JAKARTA, harianpijar.com – Presiden RI Joko Widodo (Jokowi) pekan ini memiliki agenda maraton untuk bertemu dengan para menterinya, begitu juga pada hari ini, Jumat 25 Agustus 2017. Lain itu, berdasarkan informasi yang terkumpul, pertemuan juga melibatkan Wakil Presiden Jusuf Kalla (JK).

Sementara, sekira pukul 09.00 WIB tadi pagi, mobil dinas menteri yang terparkir di halaman parkir Istana Negara adalah milik Menteri Hukum dan HAM Yasonna Laoly, Menteri Perindustrian Airlangga Hartarto, dan Kepala BKPM Thomas Lembong.

Selanjutnya, pertemuan internal ini tampak berlangsung singkat. Sekitar pukul 09.30 WIB, para menteri keluar dan tanpa memberikan keterangan kepada wartawan. Begitu juga dengan Sekretaris Kabinet Pramono Anung yang ikut dalam pertemuan tersebut.

Kemudian, berselang beberapa saat, tiba giliran Menteri Riset, Teknologi, dan Pendidikan Tinggi M Nasir yang menghadap Presiden Jokowi pada pagi tadi.

Sementara diketahui, awal pekan ini, Senin 21 Agustus 2017, sebelum menerima kedatangan Wakil Perdana Menteri Uzbekistan, agenda Presiden Jokowi menerima Menteri ESDM Ignasius Jonan. Lain itu, pekan ini lebih banyak dipakai untuk pertemuan internal bersama menterinya.

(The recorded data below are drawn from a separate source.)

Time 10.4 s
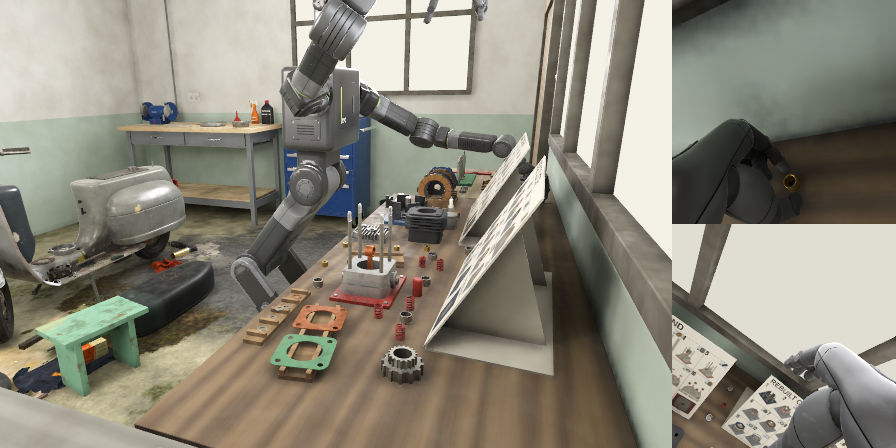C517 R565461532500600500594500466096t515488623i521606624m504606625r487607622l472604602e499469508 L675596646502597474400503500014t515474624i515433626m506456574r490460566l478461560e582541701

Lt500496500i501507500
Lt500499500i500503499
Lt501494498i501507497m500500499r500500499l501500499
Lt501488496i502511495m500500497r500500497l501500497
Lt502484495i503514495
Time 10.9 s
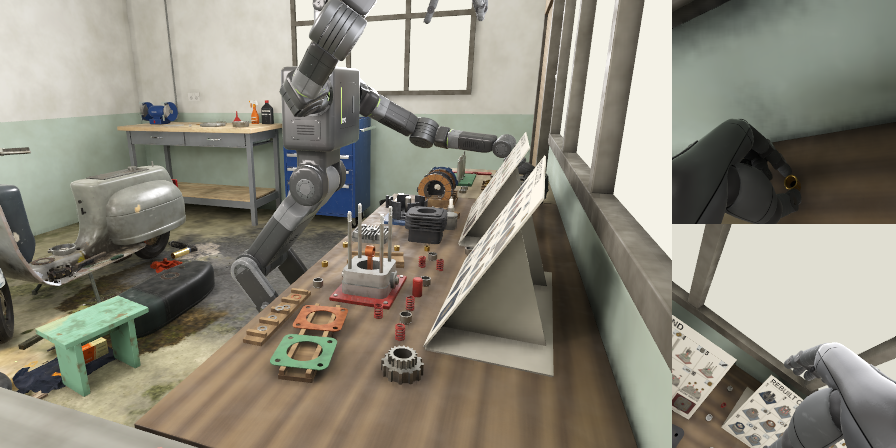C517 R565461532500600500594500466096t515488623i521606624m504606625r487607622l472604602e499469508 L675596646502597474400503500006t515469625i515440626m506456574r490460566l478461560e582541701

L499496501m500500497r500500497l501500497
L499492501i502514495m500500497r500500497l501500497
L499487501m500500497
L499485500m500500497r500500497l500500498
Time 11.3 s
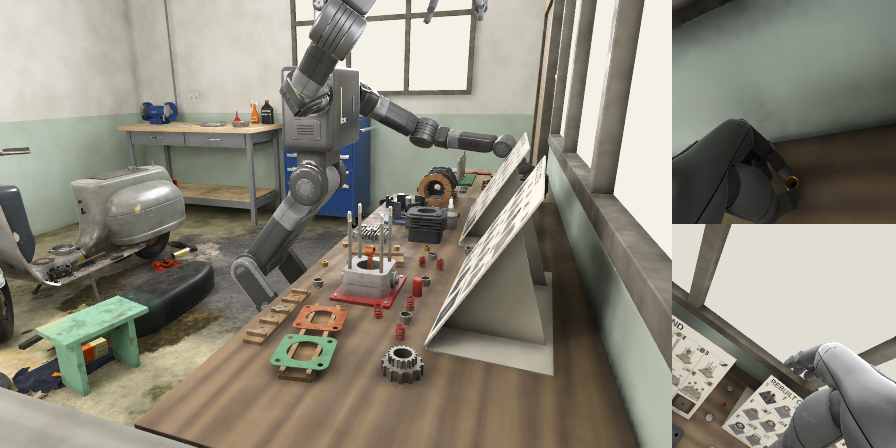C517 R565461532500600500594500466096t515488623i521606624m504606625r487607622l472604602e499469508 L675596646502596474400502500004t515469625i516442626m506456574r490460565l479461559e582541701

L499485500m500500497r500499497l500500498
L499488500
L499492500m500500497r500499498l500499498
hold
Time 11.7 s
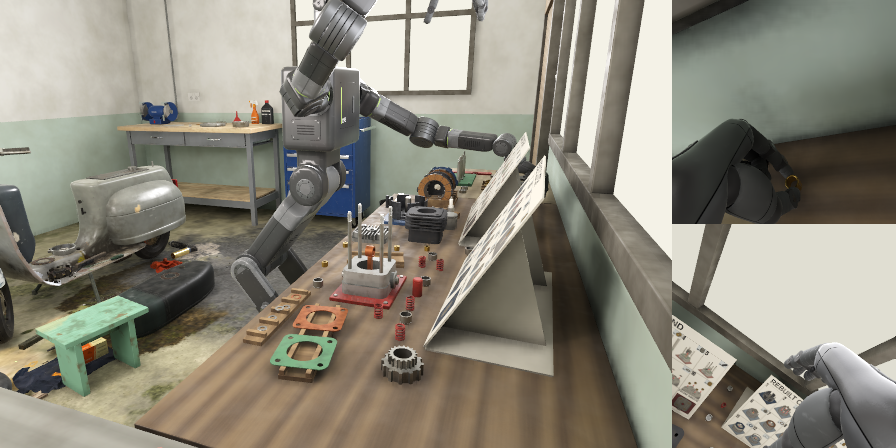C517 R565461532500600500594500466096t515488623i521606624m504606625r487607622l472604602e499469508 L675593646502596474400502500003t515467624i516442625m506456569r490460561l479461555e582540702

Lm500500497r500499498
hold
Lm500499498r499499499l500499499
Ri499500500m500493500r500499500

Bahkan, sehari setelahnya, Selasa 22 Agustus 2017, agenda Presiden Jokowi sepenuhnya adalah melakukan pertemuan internal dengan menteri. Saat itu, Presiden Jokowi menerima Menteri PAN-RB Asman Abnur dan Kepala Bulog Djarot Kusumayakti.

Kemudian Rabu 23 Agustus 2017 pagi, Presiden Jokowi menerima Menteri Sosial Khofifah Indar Parawansa. Lain itu, Khofifah Indar parawansa sendiri hadir di istana saat kabar dirinya hendak maju dalam Pilkada Jawa Timur 2017 sedang kuat.

Agenda sorenya harinya, Presiden Jokowi mendengarkan laporan Menteri Olahraga Imam Nahrawi mengenai SEA Games 2017.

Kemarin Kamis 24 Agustus 2017, agenda Presiden Jokowi juga sepenuhnya internal. Hingga malam hari sekitar pukul 19.05 WIB, Pramono Anung merapat ke halaman parkir Istana Negara.

Saat itu, Pramono Anung mengatakan sebagai Seskab wajar datang apabila dipanggil Presiden kapanpun. Lain itu, pertemuan internal itu disebut untuk mempersiapkan kunjungan Presiden Jokowi ke Singapura 6-7 September 2017 mendatang.

loading...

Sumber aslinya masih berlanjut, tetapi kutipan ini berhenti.